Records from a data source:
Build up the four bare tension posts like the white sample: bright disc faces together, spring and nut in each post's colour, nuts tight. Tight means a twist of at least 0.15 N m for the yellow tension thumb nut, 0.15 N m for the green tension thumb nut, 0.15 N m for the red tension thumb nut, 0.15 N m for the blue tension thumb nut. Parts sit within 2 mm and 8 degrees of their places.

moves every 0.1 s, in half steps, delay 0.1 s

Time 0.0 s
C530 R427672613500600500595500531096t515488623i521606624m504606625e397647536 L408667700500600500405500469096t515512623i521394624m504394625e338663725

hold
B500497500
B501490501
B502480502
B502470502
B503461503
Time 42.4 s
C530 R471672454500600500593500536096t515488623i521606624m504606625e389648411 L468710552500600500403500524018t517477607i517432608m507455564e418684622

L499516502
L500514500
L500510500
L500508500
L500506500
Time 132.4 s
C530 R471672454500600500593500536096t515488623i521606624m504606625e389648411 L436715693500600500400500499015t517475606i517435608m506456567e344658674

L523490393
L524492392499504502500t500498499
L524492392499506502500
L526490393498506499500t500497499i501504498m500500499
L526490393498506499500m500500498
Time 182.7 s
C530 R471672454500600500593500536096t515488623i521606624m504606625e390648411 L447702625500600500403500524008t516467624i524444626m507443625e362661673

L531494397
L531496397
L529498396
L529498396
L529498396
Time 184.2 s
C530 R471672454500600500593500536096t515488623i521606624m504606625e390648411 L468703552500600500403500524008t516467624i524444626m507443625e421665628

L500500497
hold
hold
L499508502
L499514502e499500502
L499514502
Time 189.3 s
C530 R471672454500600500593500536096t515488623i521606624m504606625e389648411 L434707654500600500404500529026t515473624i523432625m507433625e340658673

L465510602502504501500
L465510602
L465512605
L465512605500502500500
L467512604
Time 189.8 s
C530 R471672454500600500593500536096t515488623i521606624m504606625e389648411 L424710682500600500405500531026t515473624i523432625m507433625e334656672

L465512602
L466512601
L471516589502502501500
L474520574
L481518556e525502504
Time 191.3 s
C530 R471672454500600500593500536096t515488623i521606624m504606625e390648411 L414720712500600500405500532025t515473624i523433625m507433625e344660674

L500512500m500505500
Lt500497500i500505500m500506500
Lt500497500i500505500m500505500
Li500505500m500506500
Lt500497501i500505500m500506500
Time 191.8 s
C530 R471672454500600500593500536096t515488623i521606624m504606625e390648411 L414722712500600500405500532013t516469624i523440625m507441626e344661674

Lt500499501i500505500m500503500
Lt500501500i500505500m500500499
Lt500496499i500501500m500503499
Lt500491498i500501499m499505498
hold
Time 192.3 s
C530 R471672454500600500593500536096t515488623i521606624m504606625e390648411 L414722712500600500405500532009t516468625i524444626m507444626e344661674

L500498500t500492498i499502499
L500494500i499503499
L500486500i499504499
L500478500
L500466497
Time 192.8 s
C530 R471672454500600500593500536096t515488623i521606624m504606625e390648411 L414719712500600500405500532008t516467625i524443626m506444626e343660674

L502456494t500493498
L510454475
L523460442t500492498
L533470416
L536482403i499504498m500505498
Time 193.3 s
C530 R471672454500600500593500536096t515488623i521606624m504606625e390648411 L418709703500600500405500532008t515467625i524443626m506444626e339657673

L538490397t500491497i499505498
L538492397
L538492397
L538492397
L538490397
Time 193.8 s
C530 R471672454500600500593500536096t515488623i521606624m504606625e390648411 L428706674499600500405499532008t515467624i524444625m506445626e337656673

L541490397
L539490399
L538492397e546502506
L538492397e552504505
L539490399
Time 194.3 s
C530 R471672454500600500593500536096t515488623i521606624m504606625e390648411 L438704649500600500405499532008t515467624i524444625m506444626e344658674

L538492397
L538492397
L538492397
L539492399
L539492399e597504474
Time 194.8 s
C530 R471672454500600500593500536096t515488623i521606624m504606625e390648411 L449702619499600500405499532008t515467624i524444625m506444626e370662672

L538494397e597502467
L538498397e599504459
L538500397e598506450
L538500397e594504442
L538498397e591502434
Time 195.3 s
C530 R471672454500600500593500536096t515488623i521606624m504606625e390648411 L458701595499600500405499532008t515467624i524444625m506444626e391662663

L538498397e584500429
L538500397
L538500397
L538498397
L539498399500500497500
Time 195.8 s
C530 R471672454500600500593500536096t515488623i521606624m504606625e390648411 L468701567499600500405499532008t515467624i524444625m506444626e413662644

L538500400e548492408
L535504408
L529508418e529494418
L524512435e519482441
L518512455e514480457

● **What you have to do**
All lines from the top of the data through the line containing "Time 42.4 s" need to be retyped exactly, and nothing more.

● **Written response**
Build up the four bare tension posts like the white sample: bright disc faces together, spring and nut in each post's colour, nuts tight. Tight means a twist of at least 0.15 N m for the yellow tension thumb nut, 0.15 N m for the green tension thumb nut, 0.15 N m for the red tension thumb nut, 0.15 N m for the blue tension thumb nut. Parts sit within 2 mm and 8 degrees of their places.

moves every 0.1 s, in half steps, delay 0.1 s

Time 0.0 s
C530 R427672613500600500595500531096t515488623i521606624m504606625e397647536 L408667700500600500405500469096t515512623i521394624m504394625e338663725

hold
B500497500
B501490501
B502480502
B502470502
B503461503
Time 42.4 s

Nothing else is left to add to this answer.